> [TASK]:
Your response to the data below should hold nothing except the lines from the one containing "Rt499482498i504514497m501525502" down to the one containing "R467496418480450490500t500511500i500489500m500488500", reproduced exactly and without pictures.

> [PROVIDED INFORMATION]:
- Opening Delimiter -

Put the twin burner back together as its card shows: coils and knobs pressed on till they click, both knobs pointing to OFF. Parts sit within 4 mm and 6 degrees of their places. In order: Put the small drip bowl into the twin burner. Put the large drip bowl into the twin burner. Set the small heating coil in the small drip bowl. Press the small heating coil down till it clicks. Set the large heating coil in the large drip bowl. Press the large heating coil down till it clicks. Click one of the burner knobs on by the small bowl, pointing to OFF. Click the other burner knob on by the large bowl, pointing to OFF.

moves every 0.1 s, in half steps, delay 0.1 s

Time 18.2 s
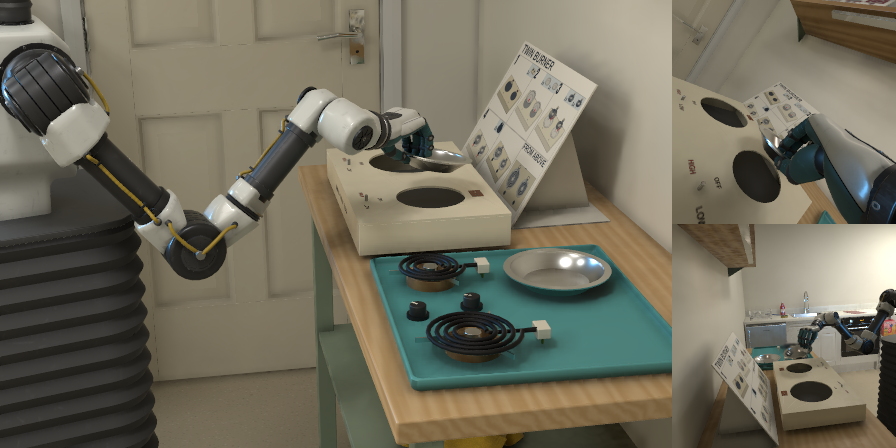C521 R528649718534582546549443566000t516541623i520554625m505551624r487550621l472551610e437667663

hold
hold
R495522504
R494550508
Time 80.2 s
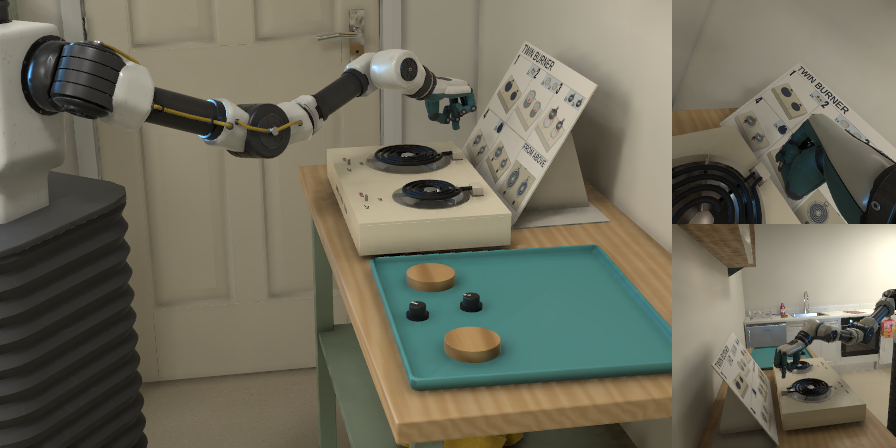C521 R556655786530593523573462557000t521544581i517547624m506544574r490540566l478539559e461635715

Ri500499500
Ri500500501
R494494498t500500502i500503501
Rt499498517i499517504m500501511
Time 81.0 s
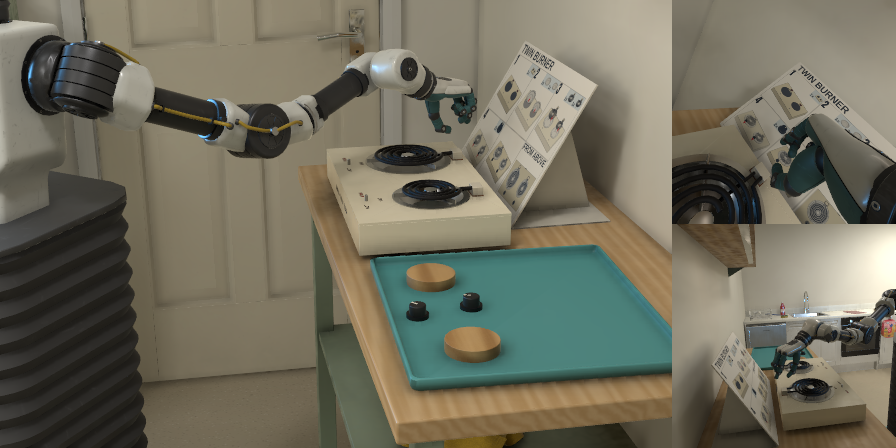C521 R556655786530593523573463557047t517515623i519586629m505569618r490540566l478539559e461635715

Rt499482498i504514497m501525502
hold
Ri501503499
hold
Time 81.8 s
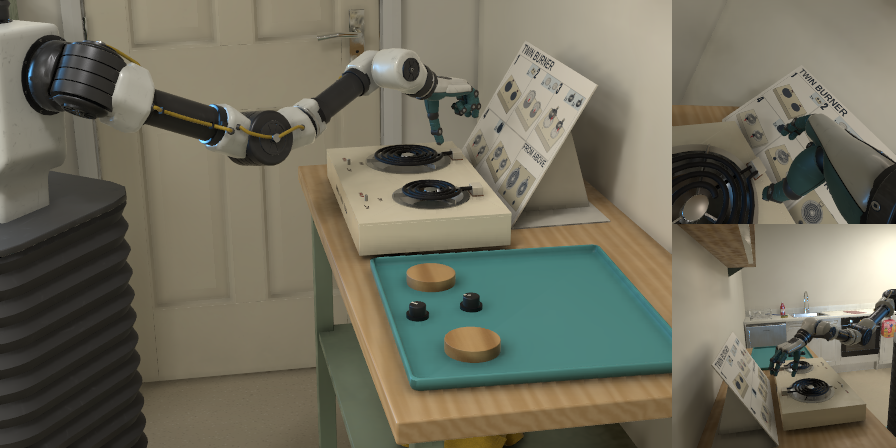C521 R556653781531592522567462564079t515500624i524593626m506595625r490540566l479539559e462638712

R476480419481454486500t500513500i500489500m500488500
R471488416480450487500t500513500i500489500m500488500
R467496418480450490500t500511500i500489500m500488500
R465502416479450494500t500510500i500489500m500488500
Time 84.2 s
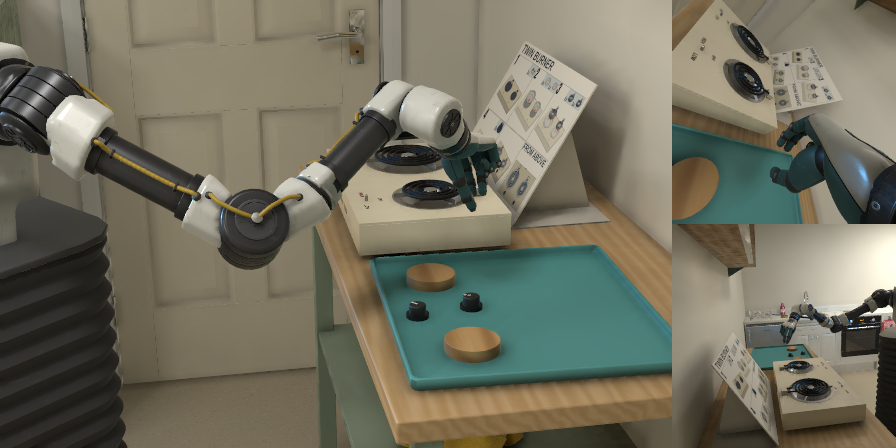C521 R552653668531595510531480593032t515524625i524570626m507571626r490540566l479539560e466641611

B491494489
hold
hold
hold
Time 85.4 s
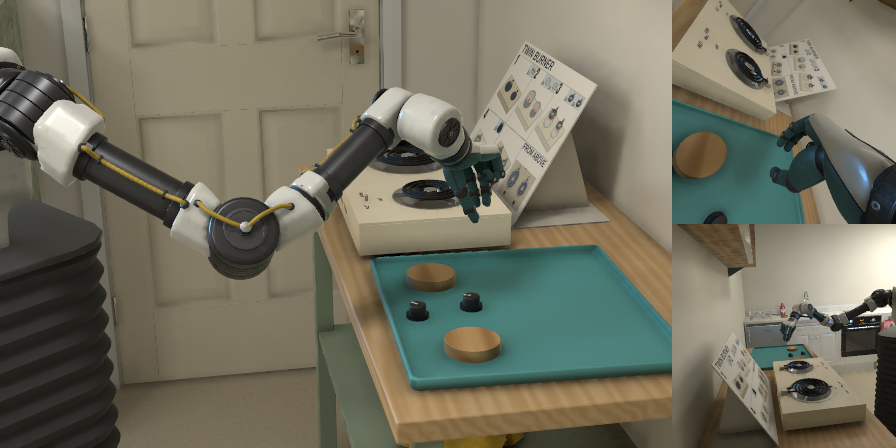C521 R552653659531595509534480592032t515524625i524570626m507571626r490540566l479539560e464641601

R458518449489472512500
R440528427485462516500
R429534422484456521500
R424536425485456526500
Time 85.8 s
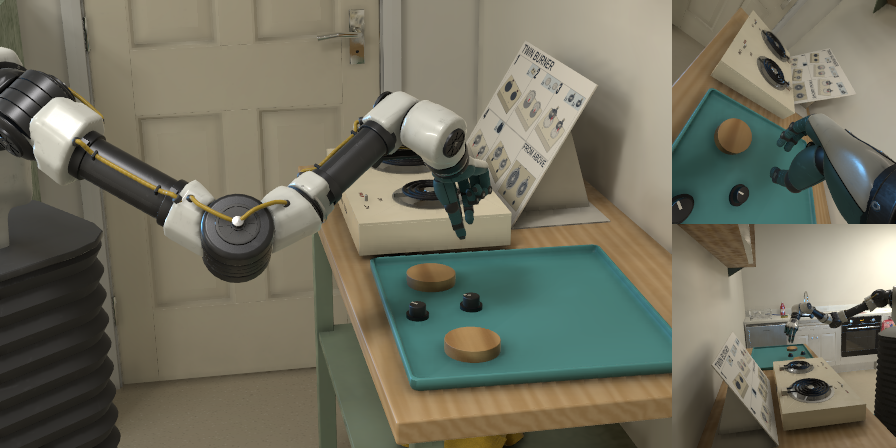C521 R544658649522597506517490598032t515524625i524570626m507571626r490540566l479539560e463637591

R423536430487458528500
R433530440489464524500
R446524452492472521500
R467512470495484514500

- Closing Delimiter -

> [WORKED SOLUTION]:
Rt499482498i504514497m501525502
hold
Ri501503499
hold
Time 81.8 s
C521 R556653781531592522567462564079t515500624i524593626m506595625r490540566l479539559e462638712

R476480419481454486500t500513500i500489500m500488500
R471488416480450487500t500513500i500489500m500488500
R467496418480450490500t500511500i500489500m500488500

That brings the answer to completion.